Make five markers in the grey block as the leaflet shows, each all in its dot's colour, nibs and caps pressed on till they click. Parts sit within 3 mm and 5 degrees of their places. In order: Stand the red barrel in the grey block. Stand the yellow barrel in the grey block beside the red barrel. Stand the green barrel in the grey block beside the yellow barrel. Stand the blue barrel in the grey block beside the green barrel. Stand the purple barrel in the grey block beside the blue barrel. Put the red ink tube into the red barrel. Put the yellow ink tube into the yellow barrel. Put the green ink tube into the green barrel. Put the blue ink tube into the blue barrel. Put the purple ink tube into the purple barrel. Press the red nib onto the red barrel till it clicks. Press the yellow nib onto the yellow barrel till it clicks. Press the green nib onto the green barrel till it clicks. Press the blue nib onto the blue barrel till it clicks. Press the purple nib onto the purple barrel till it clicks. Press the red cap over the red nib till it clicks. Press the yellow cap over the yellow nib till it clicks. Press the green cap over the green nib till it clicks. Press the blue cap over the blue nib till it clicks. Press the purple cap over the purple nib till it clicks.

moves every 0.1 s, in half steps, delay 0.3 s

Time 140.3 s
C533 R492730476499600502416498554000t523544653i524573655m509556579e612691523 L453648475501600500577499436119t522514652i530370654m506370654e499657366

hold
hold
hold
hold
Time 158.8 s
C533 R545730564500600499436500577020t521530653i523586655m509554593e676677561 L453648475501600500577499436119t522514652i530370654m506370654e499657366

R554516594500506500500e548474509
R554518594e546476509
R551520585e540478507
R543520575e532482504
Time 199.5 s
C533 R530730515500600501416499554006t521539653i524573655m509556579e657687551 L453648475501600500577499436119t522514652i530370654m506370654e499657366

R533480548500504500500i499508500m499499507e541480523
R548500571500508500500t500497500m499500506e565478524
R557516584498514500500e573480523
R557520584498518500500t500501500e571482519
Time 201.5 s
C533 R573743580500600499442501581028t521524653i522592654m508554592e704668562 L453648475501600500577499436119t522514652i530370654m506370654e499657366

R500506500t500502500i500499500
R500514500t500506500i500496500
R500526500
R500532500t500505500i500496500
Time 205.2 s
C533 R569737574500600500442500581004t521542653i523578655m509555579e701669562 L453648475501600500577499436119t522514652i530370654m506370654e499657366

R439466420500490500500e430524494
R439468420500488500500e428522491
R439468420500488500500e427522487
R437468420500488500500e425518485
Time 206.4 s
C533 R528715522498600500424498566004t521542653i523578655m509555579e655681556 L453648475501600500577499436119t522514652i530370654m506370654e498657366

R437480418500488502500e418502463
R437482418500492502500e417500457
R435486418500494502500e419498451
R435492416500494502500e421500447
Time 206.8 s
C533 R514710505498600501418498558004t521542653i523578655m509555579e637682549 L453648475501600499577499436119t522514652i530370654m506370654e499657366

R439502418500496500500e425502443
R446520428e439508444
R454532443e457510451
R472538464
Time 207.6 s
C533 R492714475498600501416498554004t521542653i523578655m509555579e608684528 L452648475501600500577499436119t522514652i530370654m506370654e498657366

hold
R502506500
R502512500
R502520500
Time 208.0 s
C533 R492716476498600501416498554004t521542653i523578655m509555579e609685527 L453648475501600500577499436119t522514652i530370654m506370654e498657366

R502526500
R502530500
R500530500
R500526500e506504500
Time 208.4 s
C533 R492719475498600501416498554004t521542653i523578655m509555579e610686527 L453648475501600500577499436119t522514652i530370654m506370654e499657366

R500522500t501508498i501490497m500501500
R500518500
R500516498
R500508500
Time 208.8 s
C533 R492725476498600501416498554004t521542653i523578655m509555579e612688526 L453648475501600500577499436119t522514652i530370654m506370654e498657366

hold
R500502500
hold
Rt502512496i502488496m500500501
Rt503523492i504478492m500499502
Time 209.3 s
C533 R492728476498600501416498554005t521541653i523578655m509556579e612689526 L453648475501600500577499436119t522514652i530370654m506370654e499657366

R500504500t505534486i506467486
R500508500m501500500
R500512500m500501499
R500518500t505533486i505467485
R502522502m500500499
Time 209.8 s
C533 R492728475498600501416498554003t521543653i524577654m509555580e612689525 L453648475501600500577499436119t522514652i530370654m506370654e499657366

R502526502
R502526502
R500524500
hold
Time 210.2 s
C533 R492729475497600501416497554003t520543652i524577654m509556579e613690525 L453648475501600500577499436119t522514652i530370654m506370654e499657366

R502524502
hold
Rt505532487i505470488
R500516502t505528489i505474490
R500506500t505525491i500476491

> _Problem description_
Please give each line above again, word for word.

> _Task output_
Make five markers in the grey block as the leaflet shows, each all in its dot's colour, nibs and caps pressed on till they click. Parts sit within 3 mm and 5 degrees of their places. In order: Stand the red barrel in the grey block. Stand the yellow barrel in the grey block beside the red barrel. Stand the green barrel in the grey block beside the yellow barrel. Stand the blue barrel in the grey block beside the green barrel. Stand the purple barrel in the grey block beside the blue barrel. Put the red ink tube into the red barrel. Put the yellow ink tube into the yellow barrel. Put the green ink tube into the green barrel. Put the blue ink tube into the blue barrel. Put the purple ink tube into the purple barrel. Press the red nib onto the red barrel till it clicks. Press the yellow nib onto the yellow barrel till it clicks. Press the green nib onto the green barrel till it clicks. Press the blue nib onto the blue barrel till it clicks. Press the purple nib onto the purple barrel till it clicks. Press the red cap over the red nib till it clicks. Press the yellow cap over the yellow nib till it clicks. Press the green cap over the green nib till it clicks. Press the blue cap over the blue nib till it clicks. Press the purple cap over the purple nib till it clicks.

moves every 0.1 s, in half steps, delay 0.3 s

Time 140.3 s
C533 R492730476499600502416498554000t523544653i524573655m509556579e612691523 L453648475501600500577499436119t522514652i530370654m506370654e499657366

hold
hold
hold
hold
Time 158.8 s
C533 R545730564500600499436500577020t521530653i523586655m509554593e676677561 L453648475501600500577499436119t522514652i530370654m506370654e499657366

R554516594500506500500e548474509
R554518594e546476509
R551520585e540478507
R543520575e532482504
Time 199.5 s
C533 R530730515500600501416499554006t521539653i524573655m509556579e657687551 L453648475501600500577499436119t522514652i530370654m506370654e499657366

R533480548500504500500i499508500m499499507e541480523
R548500571500508500500t500497500m499500506e565478524
R557516584498514500500e573480523
R557520584498518500500t500501500e571482519
Time 201.5 s
C533 R573743580500600499442501581028t521524653i522592654m508554592e704668562 L453648475501600500577499436119t522514652i530370654m506370654e499657366

R500506500t500502500i500499500
R500514500t500506500i500496500
R500526500
R500532500t500505500i500496500
Time 205.2 s
C533 R569737574500600500442500581004t521542653i523578655m509555579e701669562 L453648475501600500577499436119t522514652i530370654m506370654e499657366

R439466420500490500500e430524494
R439468420500488500500e428522491
R439468420500488500500e427522487
R437468420500488500500e425518485
Time 206.4 s
C533 R528715522498600500424498566004t521542653i523578655m509555579e655681556 L453648475501600500577499436119t522514652i530370654m506370654e498657366

R437480418500488502500e418502463
R437482418500492502500e417500457
R435486418500494502500e419498451
R435492416500494502500e421500447
Time 206.8 s
C533 R514710505498600501418498558004t521542653i523578655m509555579e637682549 L453648475501600499577499436119t522514652i530370654m506370654e499657366

R439502418500496500500e425502443
R446520428e439508444
R454532443e457510451
R472538464
Time 207.6 s
C533 R492714475498600501416498554004t521542653i523578655m509555579e608684528 L452648475501600500577499436119t522514652i530370654m506370654e498657366

hold
R502506500
R502512500
R502520500
Time 208.0 s
C533 R492716476498600501416498554004t521542653i523578655m509555579e609685527 L453648475501600500577499436119t522514652i530370654m506370654e498657366

R502526500
R502530500
R500530500
R500526500e506504500
Time 208.4 s
C533 R492719475498600501416498554004t521542653i523578655m509555579e610686527 L453648475501600500577499436119t522514652i530370654m506370654e499657366

R500522500t501508498i501490497m500501500
R500518500
R500516498
R500508500
Time 208.8 s
C533 R492725476498600501416498554004t521542653i523578655m509555579e612688526 L453648475501600500577499436119t522514652i530370654m506370654e498657366

hold
R500502500
hold
Rt502512496i502488496m500500501
Rt503523492i504478492m500499502
Time 209.3 s
C533 R492728476498600501416498554005t521541653i523578655m509556579e612689526 L453648475501600500577499436119t522514652i530370654m506370654e499657366

R500504500t505534486i506467486
R500508500m501500500
R500512500m500501499
R500518500t505533486i505467485
R502522502m500500499
Time 209.8 s
C533 R492728475498600501416498554003t521543653i524577654m509555580e612689525 L453648475501600500577499436119t522514652i530370654m506370654e499657366

R502526502
R502526502
R500524500
hold
Time 210.2 s
C533 R492729475497600501416497554003t520543652i524577654m509556579e613690525 L453648475501600500577499436119t522514652i530370654m506370654e499657366

R502524502
hold
Rt505532487i505470488
R500516502t505528489i505474490
R500506500t505525491i500476491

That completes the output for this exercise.